Deal on Caspian Resources – or No Nuclear Ties

No one is admitting this in public, but Russian president Vladimir Putin‘s hyped-up visit to Tehran Oct. 16 ended in crisis.


Nine days later, a cover statement was issued by First Deputy Prime Minister Sergei Ivanov in Moscow Thursday, Oct. 25:


“The Bushehr nuclear power plant Russia is building for Iran will operate under the strict control of the United Nations nuclear watchdog,” he declared. “After the fuel is delivered to Iran, it will come instantly under the full and total control of the IAEA.”


Ivanov said the timetable for Russia to deliver the first consignment of nuclear fuel to Bushehr depends on “resolving disputes” with Iran about payment for the plant.


DEBKA-Net-Weekly‘s Moscow and Tehran sources disclose, however, that no timetable has been fixed for the delivery of nuclear fuel for a more compelling reason than the usual bickering over payment between Russia and Iran.


During his talks with Iranian leaders, which took place alongside the Caspian Summit of Russian, Iranian, Azerbaijan, Turkmenistan and Kazakh rulers, Putin laid down his terms: Either Tehran accepts the accord drafted in Moscow for the exploitation and distribution of Caspian Sea resources, or Russia discontinues its work on the Bushehr nuclear reactor and withholds the fuel for its activation.


One of the terms obliges Iran to agree in advance that the oil and gas extracted from the Caspian be moved out through Russian-owned pipelines.


The president further stipulated that Russia would lay down the international benchmarks for the distribution of these natural resources. Tehran must pledge not to interfere in the secret contracts Moscow signed in the past with Azerbaijan and Kazakhstan for dividing the Caspian region and its riches amongst themselves.


The only issue on which the Caspian rulers agreed was to refrain from further exploration or drilling in the sea bed. By bottling up the underwater resources, Moscow, Tehran and the other three Caspian partners made sure to keep world oil prices jacked high.


Our Moscow sources reveal that Putin felt safe in turning the screw on Iran in view of its deep economic crisis and acute shortage of cash for catching up on its arrears for work the Russians have already performed on the reactor.


 


High expectations of a thaw are premature


 


Both Bush officials and Israeli prime minister Ehud Olmert jumped in fast, in the hope of capitalizing on the Moscow-Tehran impasse.


Washington put forward a compromise proposal for a joint US-Russian mechanism to determine the point at which Iran’s long-range missiles become a menace to Europe and warrant the activation of the US-led missile defenses to be based in Poland and the Czech Republic, and possibly also in Azerbaijan. Russian teams would also be present in these bases.

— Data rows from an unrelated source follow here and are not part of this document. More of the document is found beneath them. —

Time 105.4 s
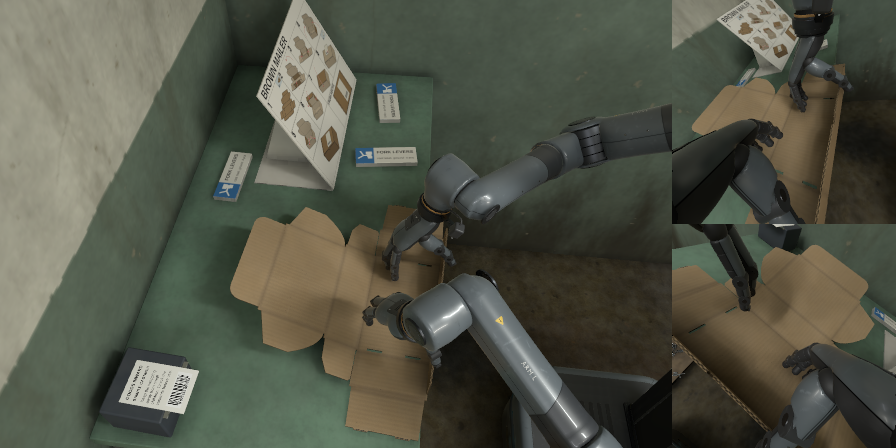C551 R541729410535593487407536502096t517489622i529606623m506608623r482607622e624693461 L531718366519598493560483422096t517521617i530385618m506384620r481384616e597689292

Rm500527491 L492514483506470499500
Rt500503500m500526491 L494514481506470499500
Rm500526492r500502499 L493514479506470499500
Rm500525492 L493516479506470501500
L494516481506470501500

These concessions were offered to allay Putin’s firm objections to the missile shield Bush planned to deploy in Europe. The eventual outcome of such a deal, it was hoped in Washington, would be for Moscow to turn a blind eye to a possible American attack on Iran if it stood by its refusal to give up uranium enrichment.


Olmert made an unannounced trip to Moscow on Oct. 18 and spoke for three hours with the Russian president. On Oct. 25, he described Putin to a group of American Jewish leaders as “one of the most important friends Israel has today.”


However, DEBKA-Net-Weekly’s Moscow sources report that the expectations of an imminent thaw may have been premature in Washington and Jerusalem.


The Russian ruler has not burned all his bridges to Tehran. And whether the Bushehr reactor is finished or not will not hold up Iran’s military program. With regard to the Caspian issue, Putin will be as tough with the Americans as he was with Tehran.


He will drive a hard bargain with Washington for accepting a compromise on the European missile deployment and maybe other issues: No less than US acceptance of Russian control of Caspian natural resources and at least a partial abandonment of the planned US military bases in that region.


If the Bush administration fails to come around, relations between Moscow and Washington will remain at sub-Cold War temperatures.